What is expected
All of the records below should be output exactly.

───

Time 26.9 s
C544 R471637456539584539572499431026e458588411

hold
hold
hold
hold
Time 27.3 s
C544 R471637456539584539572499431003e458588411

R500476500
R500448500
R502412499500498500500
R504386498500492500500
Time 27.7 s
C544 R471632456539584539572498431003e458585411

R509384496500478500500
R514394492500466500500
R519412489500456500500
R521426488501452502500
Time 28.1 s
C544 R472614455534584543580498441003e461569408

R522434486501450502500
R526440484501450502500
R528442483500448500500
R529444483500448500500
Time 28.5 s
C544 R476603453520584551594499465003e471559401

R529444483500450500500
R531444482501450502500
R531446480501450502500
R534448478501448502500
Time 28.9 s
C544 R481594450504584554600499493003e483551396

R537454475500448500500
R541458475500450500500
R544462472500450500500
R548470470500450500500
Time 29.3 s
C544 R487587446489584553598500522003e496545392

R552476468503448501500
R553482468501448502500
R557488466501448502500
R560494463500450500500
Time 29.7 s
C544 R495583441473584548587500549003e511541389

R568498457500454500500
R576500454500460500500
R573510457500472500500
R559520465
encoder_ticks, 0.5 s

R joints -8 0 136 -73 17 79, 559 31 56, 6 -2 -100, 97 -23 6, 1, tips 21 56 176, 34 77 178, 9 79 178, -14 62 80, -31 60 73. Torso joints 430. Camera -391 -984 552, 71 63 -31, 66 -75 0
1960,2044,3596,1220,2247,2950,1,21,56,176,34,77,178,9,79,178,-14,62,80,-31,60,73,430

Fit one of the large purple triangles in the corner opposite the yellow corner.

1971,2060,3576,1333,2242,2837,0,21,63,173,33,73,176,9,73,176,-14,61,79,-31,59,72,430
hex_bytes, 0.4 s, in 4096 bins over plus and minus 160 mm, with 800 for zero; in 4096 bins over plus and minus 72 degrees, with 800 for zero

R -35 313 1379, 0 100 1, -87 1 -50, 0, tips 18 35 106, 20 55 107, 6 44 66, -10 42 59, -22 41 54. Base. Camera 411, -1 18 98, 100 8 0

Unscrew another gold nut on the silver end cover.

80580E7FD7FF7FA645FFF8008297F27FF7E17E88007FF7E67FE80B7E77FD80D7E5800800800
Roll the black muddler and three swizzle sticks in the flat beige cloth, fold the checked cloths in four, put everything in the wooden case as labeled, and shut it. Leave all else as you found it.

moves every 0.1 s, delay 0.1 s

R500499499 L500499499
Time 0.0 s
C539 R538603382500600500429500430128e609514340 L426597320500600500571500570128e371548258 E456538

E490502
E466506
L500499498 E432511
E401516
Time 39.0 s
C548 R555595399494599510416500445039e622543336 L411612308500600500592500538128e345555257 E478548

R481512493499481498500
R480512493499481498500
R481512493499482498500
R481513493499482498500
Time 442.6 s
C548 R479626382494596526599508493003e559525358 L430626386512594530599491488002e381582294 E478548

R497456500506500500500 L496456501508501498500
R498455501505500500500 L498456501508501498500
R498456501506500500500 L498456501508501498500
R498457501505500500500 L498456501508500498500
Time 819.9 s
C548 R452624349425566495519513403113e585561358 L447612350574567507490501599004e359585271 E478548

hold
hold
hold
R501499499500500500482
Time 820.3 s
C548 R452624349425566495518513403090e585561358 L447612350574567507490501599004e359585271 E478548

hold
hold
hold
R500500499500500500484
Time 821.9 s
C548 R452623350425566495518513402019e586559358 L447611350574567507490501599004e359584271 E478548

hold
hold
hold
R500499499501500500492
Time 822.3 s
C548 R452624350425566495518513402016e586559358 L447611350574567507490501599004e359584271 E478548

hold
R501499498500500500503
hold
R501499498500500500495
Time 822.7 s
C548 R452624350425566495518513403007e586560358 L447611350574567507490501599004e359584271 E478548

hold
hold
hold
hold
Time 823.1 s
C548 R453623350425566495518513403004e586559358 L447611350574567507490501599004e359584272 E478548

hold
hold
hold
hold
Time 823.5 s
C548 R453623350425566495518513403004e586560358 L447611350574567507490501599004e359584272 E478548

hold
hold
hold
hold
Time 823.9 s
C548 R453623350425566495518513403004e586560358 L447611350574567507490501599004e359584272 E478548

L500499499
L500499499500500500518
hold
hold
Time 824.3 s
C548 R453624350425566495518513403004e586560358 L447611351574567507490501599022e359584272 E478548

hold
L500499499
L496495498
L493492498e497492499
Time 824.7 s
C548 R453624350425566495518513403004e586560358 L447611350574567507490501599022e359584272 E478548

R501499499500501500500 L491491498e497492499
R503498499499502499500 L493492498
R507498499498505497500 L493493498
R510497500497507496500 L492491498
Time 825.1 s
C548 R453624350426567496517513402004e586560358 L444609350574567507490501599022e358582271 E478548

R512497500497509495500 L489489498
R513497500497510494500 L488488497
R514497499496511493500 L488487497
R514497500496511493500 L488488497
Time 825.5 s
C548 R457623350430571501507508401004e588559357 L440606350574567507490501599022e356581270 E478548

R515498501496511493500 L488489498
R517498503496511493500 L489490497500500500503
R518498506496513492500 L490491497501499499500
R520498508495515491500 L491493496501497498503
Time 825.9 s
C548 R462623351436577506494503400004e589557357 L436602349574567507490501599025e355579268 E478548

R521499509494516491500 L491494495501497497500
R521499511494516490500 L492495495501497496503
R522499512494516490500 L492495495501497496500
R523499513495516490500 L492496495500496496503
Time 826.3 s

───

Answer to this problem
Time 26.9 s
C544 R471637456539584539572499431026e458588411

hold
hold
hold
hold
Time 27.3 s
C544 R471637456539584539572499431003e458588411

R500476500
R500448500
R502412499500498500500
R504386498500492500500
Time 27.7 s
C544 R471632456539584539572498431003e458585411

R509384496500478500500
R514394492500466500500
R519412489500456500500
R521426488501452502500
Time 28.1 s
C544 R472614455534584543580498441003e461569408

R522434486501450502500
R526440484501450502500
R528442483500448500500
R529444483500448500500
Time 28.5 s
C544 R476603453520584551594499465003e471559401

R529444483500450500500
R531444482501450502500
R531446480501450502500
R534448478501448502500
Time 28.9 s
C544 R481594450504584554600499493003e483551396

R537454475500448500500
R541458475500450500500
R544462472500450500500
R548470470500450500500
Time 29.3 s
C544 R487587446489584553598500522003e496545392

R552476468503448501500
R553482468501448502500
R557488466501448502500
R560494463500450500500
Time 29.7 s
C544 R495583441473584548587500549003e511541389

R568498457500454500500
R576500454500460500500
R573510457500472500500
R559520465
encoder_ticks, 0.5 s

R joints -8 0 136 -73 17 79, 559 31 56, 6 -2 -100, 97 -23 6, 1, tips 21 56 176, 34 77 178, 9 79 178, -14 62 80, -31 60 73. Torso joints 430. Camera -391 -984 552, 71 63 -31, 66 -75 0
1960,2044,3596,1220,2247,2950,1,21,56,176,34,77,178,9,79,178,-14,62,80,-31,60,73,430

Fit one of the large purple triangles in the corner opposite the yellow corner.

1971,2060,3576,1333,2242,2837,0,21,63,173,33,73,176,9,73,176,-14,61,79,-31,59,72,430
hex_bytes, 0.4 s, in 4096 bins over plus and minus 160 mm, with 800 for zero; in 4096 bins over plus and minus 72 degrees, with 800 for zero

R -35 313 1379, 0 100 1, -87 1 -50, 0, tips 18 35 106, 20 55 107, 6 44 66, -10 42 59, -22 41 54. Base. Camera 411, -1 18 98, 100 8 0

Unscrew another gold nut on the silver end cover.

80580E7FD7FF7FA645FFF8008297F27FF7E17E88007FF7E67FE80B7E77FD80D7E5800800800
Roll the black muddler and three swizzle sticks in the flat beige cloth, fold the checked cloths in four, put everything in the wooden case as labeled, and shut it. Leave all else as you found it.

moves every 0.1 s, delay 0.1 s

R500499499 L500499499
Time 0.0 s
C539 R538603382500600500429500430128e609514340 L426597320500600500571500570128e371548258 E456538

E490502
E466506
L500499498 E432511
E401516
Time 39.0 s
C548 R555595399494599510416500445039e622543336 L411612308500600500592500538128e345555257 E478548

R481512493499481498500
R480512493499481498500
R481512493499482498500
R481513493499482498500
Time 442.6 s
C548 R479626382494596526599508493003e559525358 L430626386512594530599491488002e381582294 E478548

R497456500506500500500 L496456501508501498500
R498455501505500500500 L498456501508501498500
R498456501506500500500 L498456501508501498500
R498457501505500500500 L498456501508500498500
Time 819.9 s
C548 R452624349425566495519513403113e585561358 L447612350574567507490501599004e359585271 E478548

hold
hold
hold
R501499499500500500482
Time 820.3 s
C548 R452624349425566495518513403090e585561358 L447612350574567507490501599004e359585271 E478548

hold
hold
hold
R500500499500500500484
Time 821.9 s
C548 R452623350425566495518513402019e586559358 L447611350574567507490501599004e359584271 E478548

hold
hold
hold
R500499499501500500492
Time 822.3 s
C548 R452624350425566495518513402016e586559358 L447611350574567507490501599004e359584271 E478548

hold
R501499498500500500503
hold
R501499498500500500495
Time 822.7 s
C548 R452624350425566495518513403007e586560358 L447611350574567507490501599004e359584271 E478548

hold
hold
hold
hold
Time 823.1 s
C548 R453623350425566495518513403004e586559358 L447611350574567507490501599004e359584272 E478548

hold
hold
hold
hold
Time 823.5 s
C548 R453623350425566495518513403004e586560358 L447611350574567507490501599004e359584272 E478548

hold
hold
hold
hold
Time 823.9 s
C548 R453623350425566495518513403004e586560358 L447611350574567507490501599004e359584272 E478548

L500499499
L500499499500500500518
hold
hold
Time 824.3 s
C548 R453624350425566495518513403004e586560358 L447611351574567507490501599022e359584272 E478548

hold
L500499499
L496495498
L493492498e497492499
Time 824.7 s
C548 R453624350425566495518513403004e586560358 L447611350574567507490501599022e359584272 E478548

R501499499500501500500 L491491498e497492499
R503498499499502499500 L493492498
R507498499498505497500 L493493498
R510497500497507496500 L492491498
Time 825.1 s
C548 R453624350426567496517513402004e586560358 L444609350574567507490501599022e358582271 E478548

R512497500497509495500 L489489498
R513497500497510494500 L488488497
R514497499496511493500 L488487497
R514497500496511493500 L488488497
Time 825.5 s
C548 R457623350430571501507508401004e588559357 L440606350574567507490501599022e356581270 E478548

R515498501496511493500 L488489498
R517498503496511493500 L489490497500500500503
R518498506496513492500 L490491497501499499500
R520498508495515491500 L491493496501497498503
Time 825.9 s
C548 R462623351436577506494503400004e589557357 L436602349574567507490501599025e355579268 E478548

R521499509494516491500 L491494495501497497500
R521499511494516490500 L492495495501497496503
R522499512494516490500 L492495495501497496500
R523499513495516490500 L492496495500496496503
Time 826.3 s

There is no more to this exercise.